Numbered folder names

We number certain folders used in the process of creating the master files for digital editions, to show their position in the Knowledge Project workflow. Their names and functions are given below:

foldername repository function
1-afr-project eb03, eb07, eb09, eb11 ABBYY FineReader has a proprietary compressed folder structure for storing its OCR data. See 1-afr-project Folder.
2-page-docx outputs We save our OCR results in Word's docx format, with text from one printed page per file. See 2-page-docx Folder.
3-page-tei outputs Each docx file is transformed into the TEI format as a page file, with each files containing text from one printed page. See 3-page-tei Folder.

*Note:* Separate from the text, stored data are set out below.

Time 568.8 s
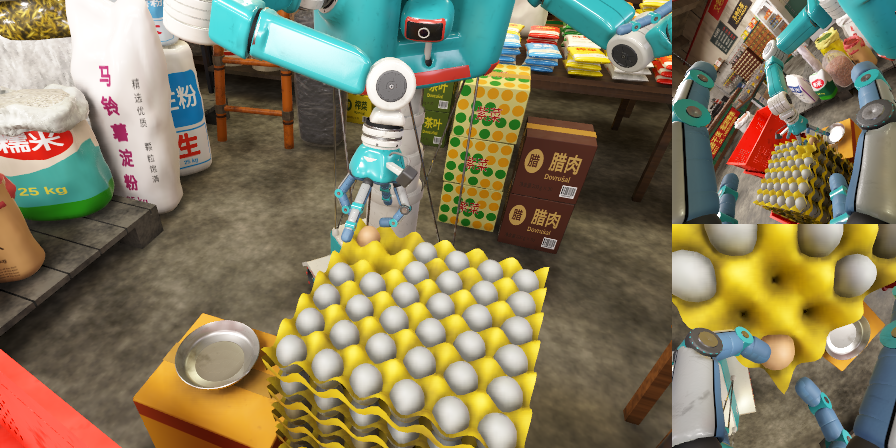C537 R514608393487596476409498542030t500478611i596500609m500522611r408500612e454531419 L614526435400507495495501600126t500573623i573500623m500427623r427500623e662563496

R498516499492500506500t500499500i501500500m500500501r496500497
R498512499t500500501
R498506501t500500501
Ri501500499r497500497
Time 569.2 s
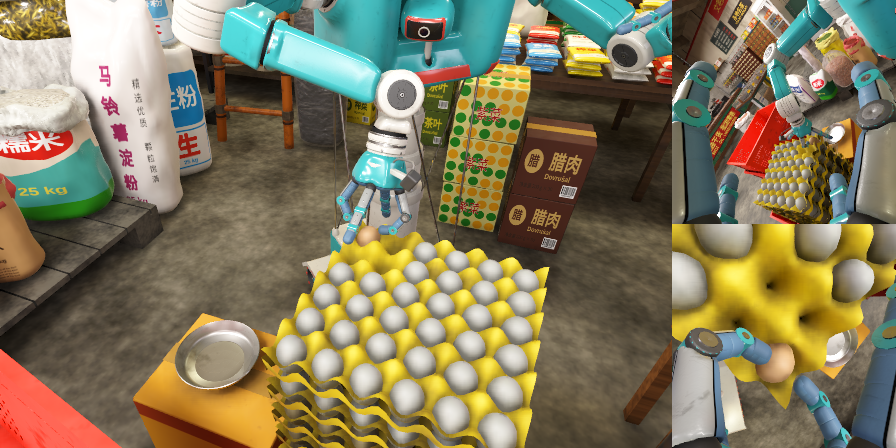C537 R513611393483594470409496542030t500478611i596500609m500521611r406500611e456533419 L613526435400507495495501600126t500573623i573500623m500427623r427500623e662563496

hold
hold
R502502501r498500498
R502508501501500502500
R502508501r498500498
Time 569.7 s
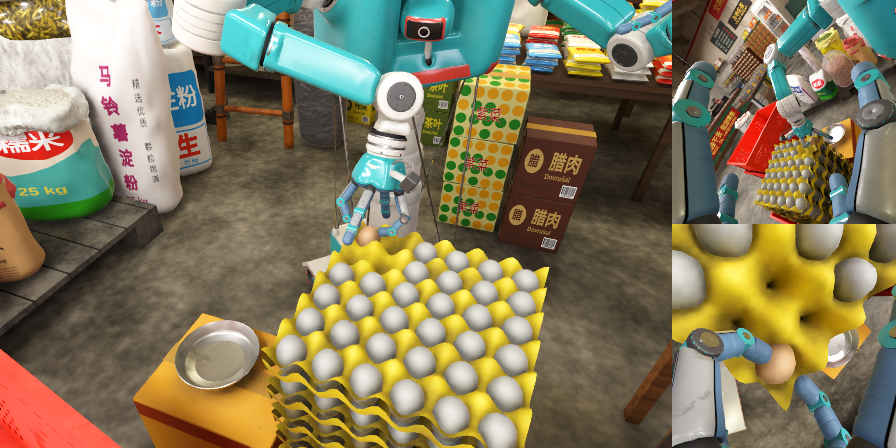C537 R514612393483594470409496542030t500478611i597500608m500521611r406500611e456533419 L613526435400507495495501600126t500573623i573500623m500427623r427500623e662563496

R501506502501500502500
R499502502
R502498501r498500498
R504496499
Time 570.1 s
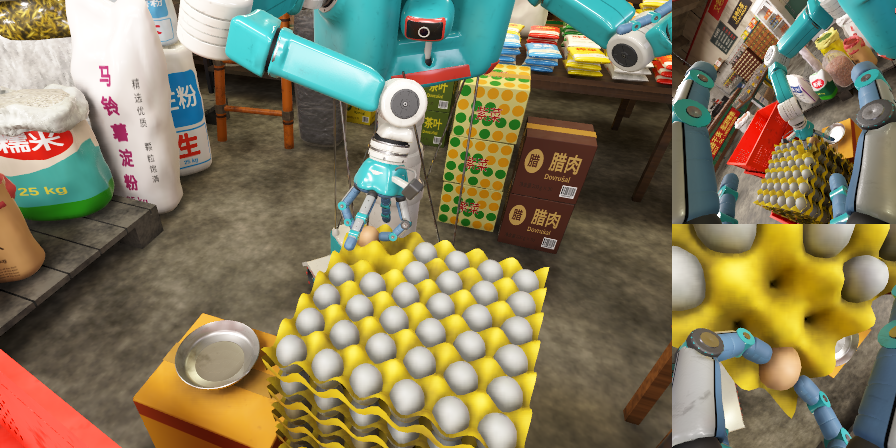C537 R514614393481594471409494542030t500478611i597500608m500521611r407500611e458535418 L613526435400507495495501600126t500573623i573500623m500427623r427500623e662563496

4-entry-tei outputs The TEI page files are combined and segmented into entry files, with each file containing a single, complete entry. See Convert Pages to Entries
5-entry-md outputs Each entry file is processed by HIVE which auomatically generates subject headings for the file and outputs them as a csv file. These entry metadata files are stored here.
6-master-tei outputs We use Python to import the subject terms from the 5-entry-md files into the TEI Header of the 4-entry-tei files. The result is a properly-encoded TEI file with relevant subject headings for every entry in the EB.